Potato headlines have been dominated by the sustained period of heavy rain from autumn and throughout winter that made life very difficult for growers. In a sign of the times, Tesco put blue labels on bags of potatoes grown in quagmire conditions, with size and appearance affected.
According to AHDB’s latest report, the expected yield is around 5.19m tonnes, about average, which is a testament to growers in some of the worst conditions they’ve ever faced. AH Worth’s Duncan Worth told FPJ in December that the amount of rain he experienced was a “once in a lifetime occurrence”, with other growers in the north and east suffering from extreme rain too.
While growers struggled to lift potatoes, sales of chilled potatoes also struggled in 2019 with volumes falling by six per cent in the year up to August 2019. This was largely down to a decline in new and baby potato sales, according to AHDB’s Zoe Avison, which tend to feature more in salads. With the weather more temperate, salad sales also saw a slowdown.
But with the rain clearing up, and a new decade begun, potato growers have reasons to be cheerful; having done a stellar job lifting the crop in tough conditions, there are signs that shoppers are re-engaging with the category.
The stage is set for the category to push on in 2020, with a new campaign being planned by AHDB to start in April, after its four-year project reaches completion.
AHDB’s senior marketing manager Stu Baker says the principle aim of the current campaign was to halt volume decline, which they’ve achieved. Between 2015 and 2018 fresh potato sales rose from 2.1m to 2.2m tonnes. “Over the course of the past three years, sales in fresh have gone up 2.2 per cent,” Baker adds. “From my perception it’s been a very positive campaign.”
Baker says the idea was to promote the vegetables’ positive attributes rather than push back against perceptions of them as not being part of a healthy diet, a sore point for many, who feel its exclusion from the government’s 5-a-day list is grossly unjust. “We were emphasising potatoes’ versatility and convenience, its speed of preparation, and something like carbohydrates became a secondary issue.”
Pushing back is what the AHDB is doing with a new cross-sector promo however, which aims to recapture the “ordinary qualities” of food, as Baker puts it, in a time of abundant misinformation, exaggeration and hype in the food and diet industry.
The campaign will feature short videos that highlight the ways in which we are vulnerable to misinformation about diets, particularly online, with the first one due for release shortly, featuring a teenage girl reading exaggerated claims online.

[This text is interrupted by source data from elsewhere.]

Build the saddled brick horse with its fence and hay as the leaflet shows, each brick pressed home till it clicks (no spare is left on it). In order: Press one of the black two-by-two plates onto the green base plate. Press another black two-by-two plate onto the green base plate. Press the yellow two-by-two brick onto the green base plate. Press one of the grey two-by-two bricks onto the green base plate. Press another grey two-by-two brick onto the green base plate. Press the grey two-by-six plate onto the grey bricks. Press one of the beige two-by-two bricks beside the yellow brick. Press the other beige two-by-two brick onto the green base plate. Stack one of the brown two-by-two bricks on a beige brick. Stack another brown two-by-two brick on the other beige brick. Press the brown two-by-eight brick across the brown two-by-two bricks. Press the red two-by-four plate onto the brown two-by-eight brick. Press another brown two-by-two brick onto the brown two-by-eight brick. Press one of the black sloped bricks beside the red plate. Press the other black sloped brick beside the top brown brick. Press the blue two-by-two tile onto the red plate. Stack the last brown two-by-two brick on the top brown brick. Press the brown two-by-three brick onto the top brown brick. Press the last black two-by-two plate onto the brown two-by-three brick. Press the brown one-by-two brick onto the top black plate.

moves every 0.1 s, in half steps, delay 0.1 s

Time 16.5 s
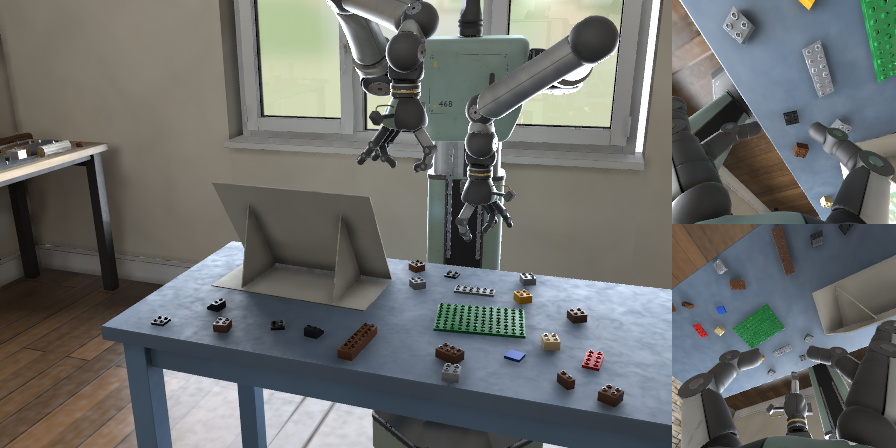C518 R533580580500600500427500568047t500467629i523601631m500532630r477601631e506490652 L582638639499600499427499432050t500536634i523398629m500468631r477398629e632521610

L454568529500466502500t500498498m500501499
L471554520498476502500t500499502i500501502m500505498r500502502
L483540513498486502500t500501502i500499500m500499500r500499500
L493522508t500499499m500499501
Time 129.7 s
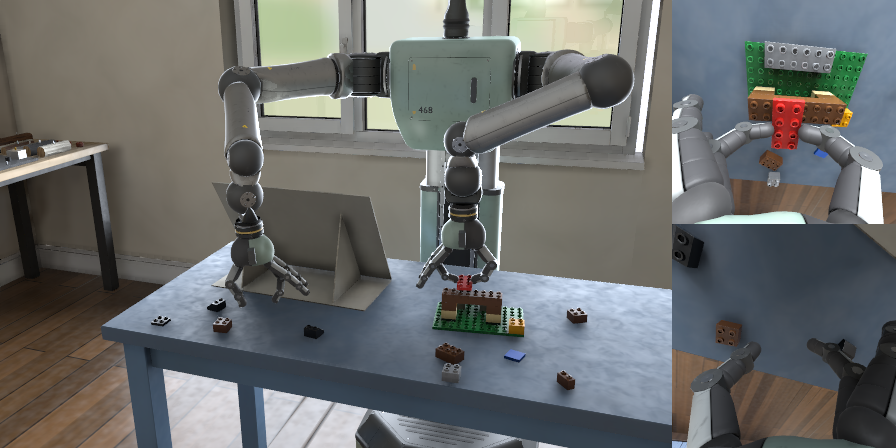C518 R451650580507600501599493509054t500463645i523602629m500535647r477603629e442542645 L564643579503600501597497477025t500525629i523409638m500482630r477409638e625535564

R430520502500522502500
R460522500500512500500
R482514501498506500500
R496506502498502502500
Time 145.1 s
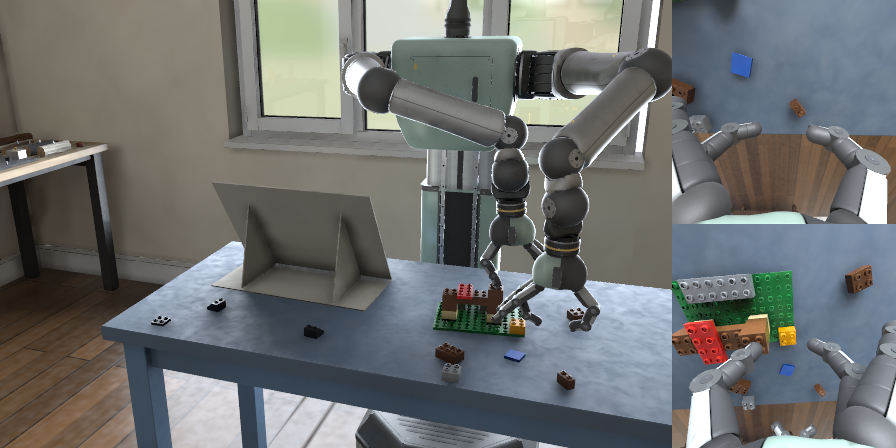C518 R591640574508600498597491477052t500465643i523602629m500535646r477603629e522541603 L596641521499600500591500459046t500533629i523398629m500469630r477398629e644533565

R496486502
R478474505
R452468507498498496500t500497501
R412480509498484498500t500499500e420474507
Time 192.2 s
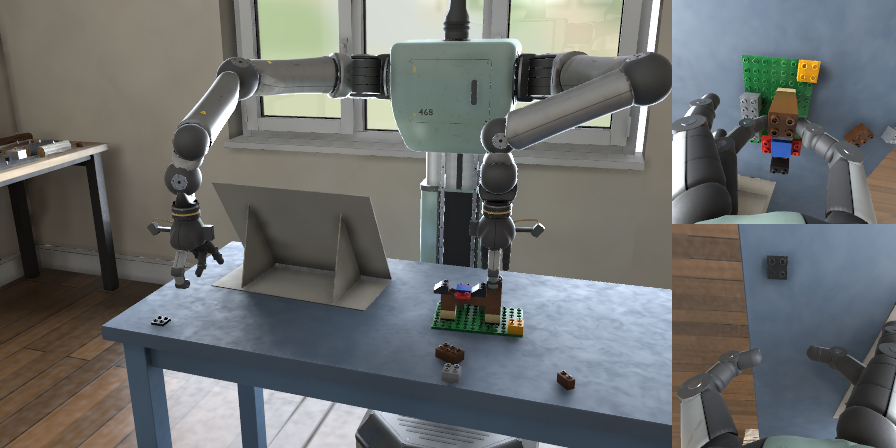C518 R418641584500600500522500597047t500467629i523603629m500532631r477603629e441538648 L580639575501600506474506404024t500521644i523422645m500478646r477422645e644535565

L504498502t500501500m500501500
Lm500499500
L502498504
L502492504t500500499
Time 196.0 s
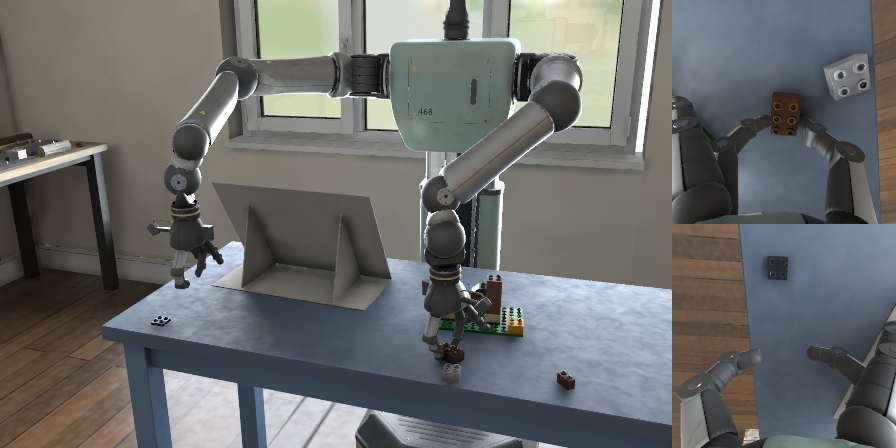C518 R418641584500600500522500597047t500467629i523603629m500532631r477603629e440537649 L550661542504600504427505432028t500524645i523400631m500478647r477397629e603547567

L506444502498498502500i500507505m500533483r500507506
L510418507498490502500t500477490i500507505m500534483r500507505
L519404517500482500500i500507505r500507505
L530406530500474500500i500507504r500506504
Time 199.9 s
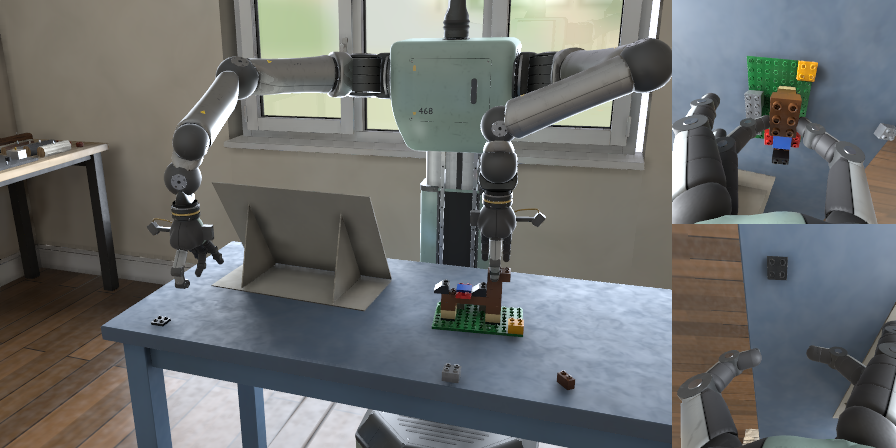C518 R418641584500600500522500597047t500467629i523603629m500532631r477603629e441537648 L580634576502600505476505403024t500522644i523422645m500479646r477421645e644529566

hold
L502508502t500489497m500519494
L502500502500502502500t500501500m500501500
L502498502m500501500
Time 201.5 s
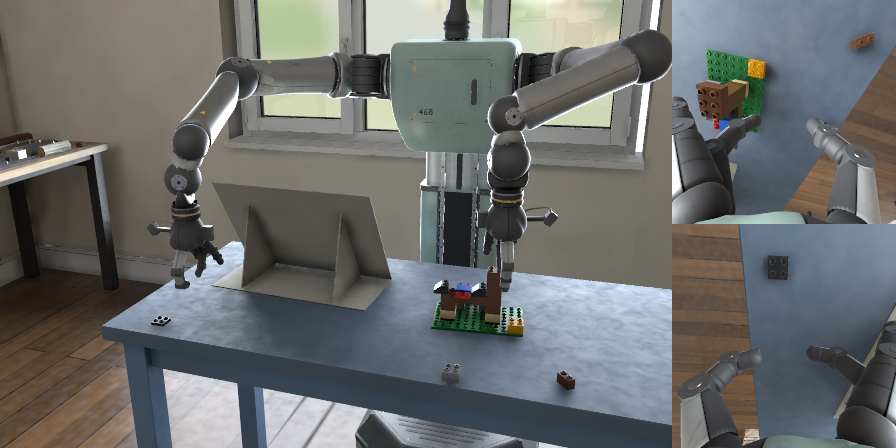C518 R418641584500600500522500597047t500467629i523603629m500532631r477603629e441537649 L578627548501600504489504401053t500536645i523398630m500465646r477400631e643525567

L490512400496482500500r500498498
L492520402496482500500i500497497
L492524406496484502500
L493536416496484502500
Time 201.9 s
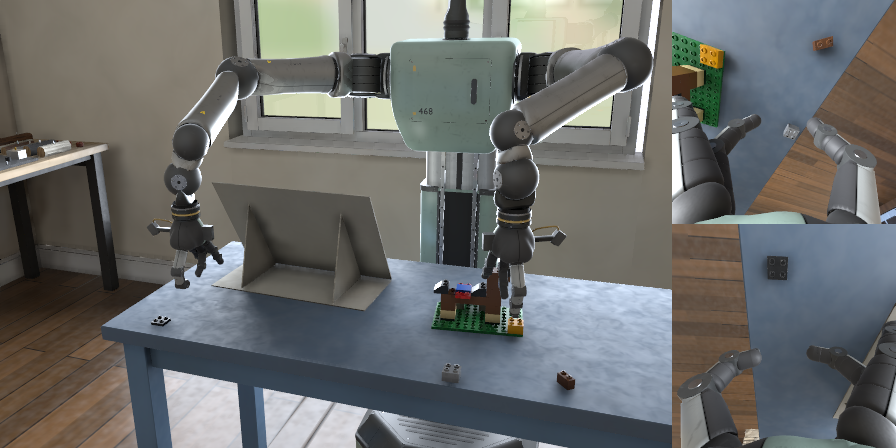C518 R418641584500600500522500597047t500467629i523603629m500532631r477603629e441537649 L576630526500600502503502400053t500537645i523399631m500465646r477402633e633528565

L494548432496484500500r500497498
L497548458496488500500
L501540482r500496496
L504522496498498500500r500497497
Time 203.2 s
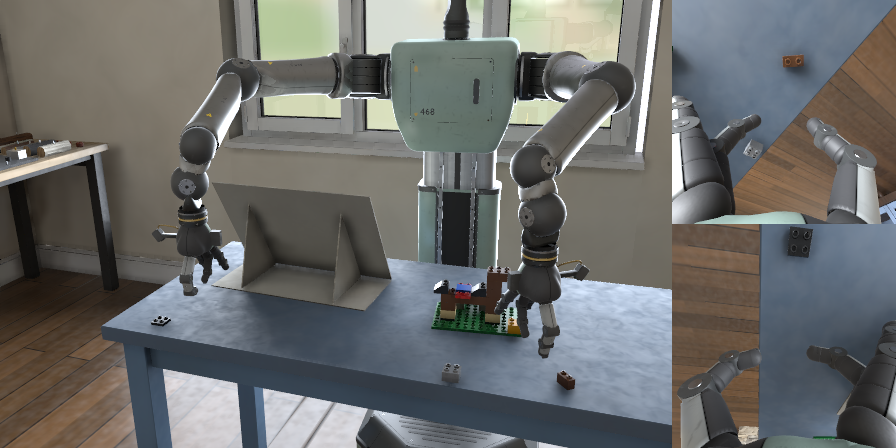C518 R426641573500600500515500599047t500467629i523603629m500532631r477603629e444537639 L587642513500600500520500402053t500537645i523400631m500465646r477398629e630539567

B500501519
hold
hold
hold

“We have only created one full video so far. The campaign is about looking at creating content that demonstrates the confusion and misinformation around some advertising online using the example of social media and social media content, which sometimes pushes confusing messages or promotes things like fat-burning pills, for example,” Baker says.
“The campaign is almost trying to reinforce the almost bog-standard nature of good food, that they are enough for a healthy diet. They are nutritious and natural foods,” Baker says.
In an era during which fake news has become so problematic, is this agriculture’s attempt to set things straight? Baker says it’s less grandiose than that, and focused on raising awareness. “It’s more about the extreme dieting and meal replacements which you’re not sure what’s in them.”
Fittingly for a product that modern diet gurus often like to denigrate, AHDB’s new video ends with jacket potato meal. “We’ll see how the result goes for this initial video. The plan is to develop further content,” Baker adds.